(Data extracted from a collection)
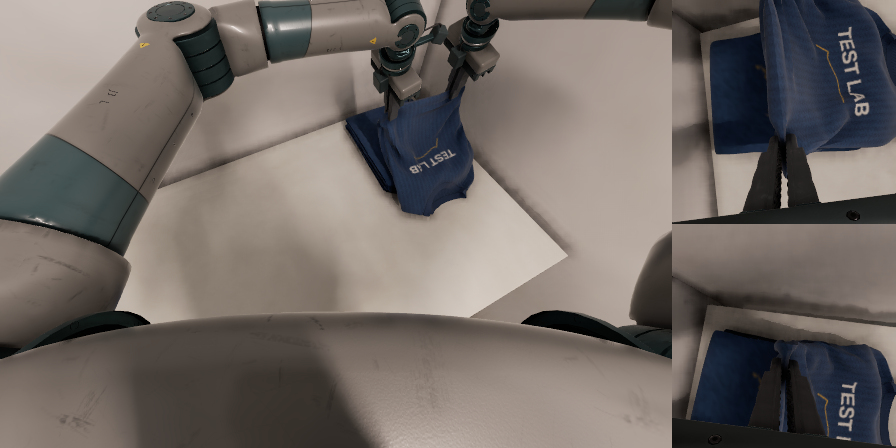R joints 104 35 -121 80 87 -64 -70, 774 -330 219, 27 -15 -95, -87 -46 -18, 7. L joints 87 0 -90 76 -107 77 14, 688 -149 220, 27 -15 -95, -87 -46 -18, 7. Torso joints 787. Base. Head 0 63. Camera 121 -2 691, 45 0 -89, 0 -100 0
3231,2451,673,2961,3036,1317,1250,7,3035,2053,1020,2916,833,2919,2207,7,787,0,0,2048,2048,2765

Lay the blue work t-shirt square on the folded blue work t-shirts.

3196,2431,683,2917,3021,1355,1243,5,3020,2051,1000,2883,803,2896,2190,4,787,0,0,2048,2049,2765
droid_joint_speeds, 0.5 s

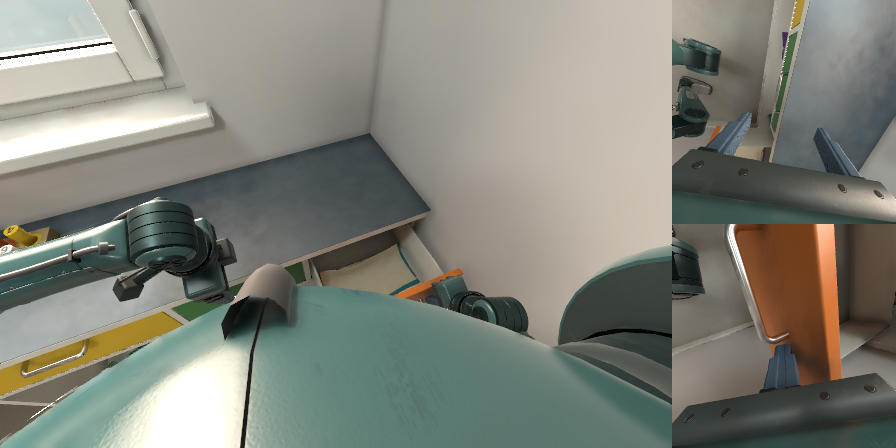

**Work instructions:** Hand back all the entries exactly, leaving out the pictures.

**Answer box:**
R joints 104 35 -121 80 87 -64 -70, 774 -330 219, 27 -15 -95, -87 -46 -18, 7. L joints 87 0 -90 76 -107 77 14, 688 -149 220, 27 -15 -95, -87 -46 -18, 7. Torso joints 787. Base. Head 0 63. Camera 121 -2 691, 45 0 -89, 0 -100 0
3231,2451,673,2961,3036,1317,1250,7,3035,2053,1020,2916,833,2919,2207,7,787,0,0,2048,2048,2765

Lay the blue work t-shirt square on the folded blue work t-shirts.

3196,2431,683,2917,3021,1355,1243,5,3020,2051,1000,2883,803,2896,2190,4,787,0,0,2048,2049,2765
droid_joint_speeds, 0.5 s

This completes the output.